A second resolution from Japan, and supported by Antigua and Barbuda, Cambodia, Palau and Sri Lanka, is more limited in scope. The resolution specifically addresses “marine plastic pollution”, is focused on management of plastic waste (rather than production), and proposes a closed mandate, which would mean negotiators could only address this aspect of plastic pollution when working towards an agreement.
Meanwhile, India entered discussions at the 11th hour with an alternative resolution on single-use plastics, published on 31 January. Unlike the other proposals, India’s document focuses on a voluntary framework, rather than a mandate for the creation of a legally binding global agreement.
Several UN member states have asked that the two original proposals be merged before the main meeting. “Japan has already started dialogue with Norway,” said Shahriar Hossain, secretary general of the Bangladesh-based non-profit Environment and Social Development Organization. “I believe that nobody is interested in going for a vote, so they will come up with some compromise plan.”
In a statement with the G77 on 3 February, China stated its support for starting negotiations on plastic pollution, calling for “ambitious goals and equally ambitious means of implementation”, pledging to “engage actively and constructively in the negotiation of the different tabled resolutions”.
Civil society urges ambition and attention on finance
Christina Dixon, deputy ocean campaign lead at the Environmental Investigation Agency, which published a table comparing the two proposals, said: “The rampant over-production and consumption of plastics, as well as their myriad of toxic additives… has created an environmental disaster that must now be urgently addressed. We are on the precipice of securing a potentially world-changing global agreement on plastic pollution and it is essential that governments remain ambitious on its scope, equipping it with a mandate to look at plastic pollution across its lifecycle and in all environmental compartments.”
Peter Thomson, UN ocean envoy, who will travel to Nairobi to assist efforts on the treaty, said preventing marine pollution is a major component of the UN’s Sustainable Development Goal (SDG) 14, which covers Life Below Water. “The largest and most harmful fraction of that pollution – some 85% – is plastic. We currently dump 11 million metric tons of it into the ocean each year and this figure is projected to double by 2030 and nearly triple by 2040. As responsible residents of Planet Earth, we cannot allow that travesty to continue.”
Andrew Norton, director of IIED (the International Institute for Environment and Development), said low-income countries had ended up as the dumping ground for plastics from richer nations. “Major investment and support will be needed to find viable alternative models for dealing with plastic that properly incentivise more sustainable and just practices in future,” he said.

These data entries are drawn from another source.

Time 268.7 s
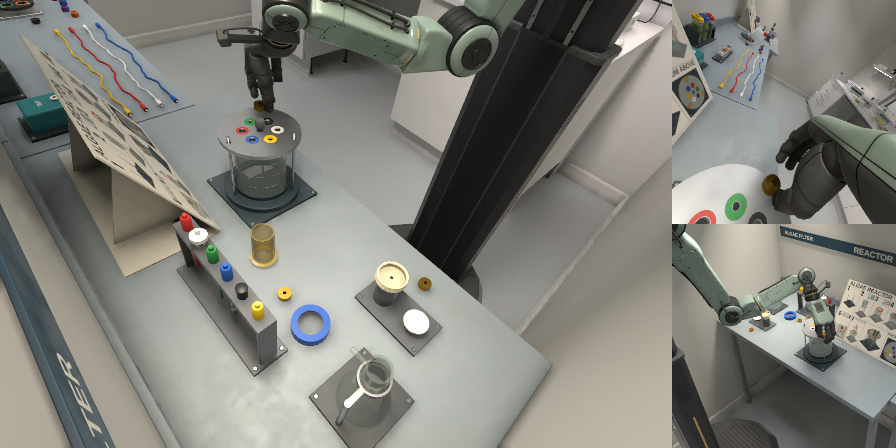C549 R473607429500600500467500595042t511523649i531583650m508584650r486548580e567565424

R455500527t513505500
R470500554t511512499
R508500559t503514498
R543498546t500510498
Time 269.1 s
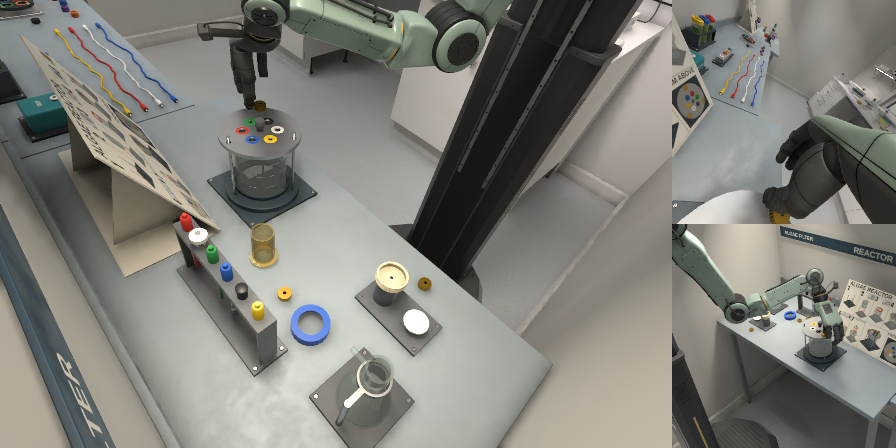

Gary Stokes, operations director of NGO Oceans Asia, said it was particularly important that negotiations addressed plastic pollution in the form of discarded fishing equipment. “If governments want to seriously address [this], they must look at the fishing industry and hold them accountable,” he said, adding that the UN Environment Assembly “has the potential for a concerted global address of plastic waste, but with so many varied interests involved, from countries to plastic producers, users and NGOs, we fear that this will follow the same lines as the climate change meetings.”
Torsten Thiele, founder of Global Ocean Trust, said finance must be considered at the outset of negotiations “if we want to ensure that an ambitious agreement can be implemented. This will include both appropriate needs assessment and capacity-building as well as institutional funding arrangements and innovative financing mechanisms that engage the private sector sufficiently.”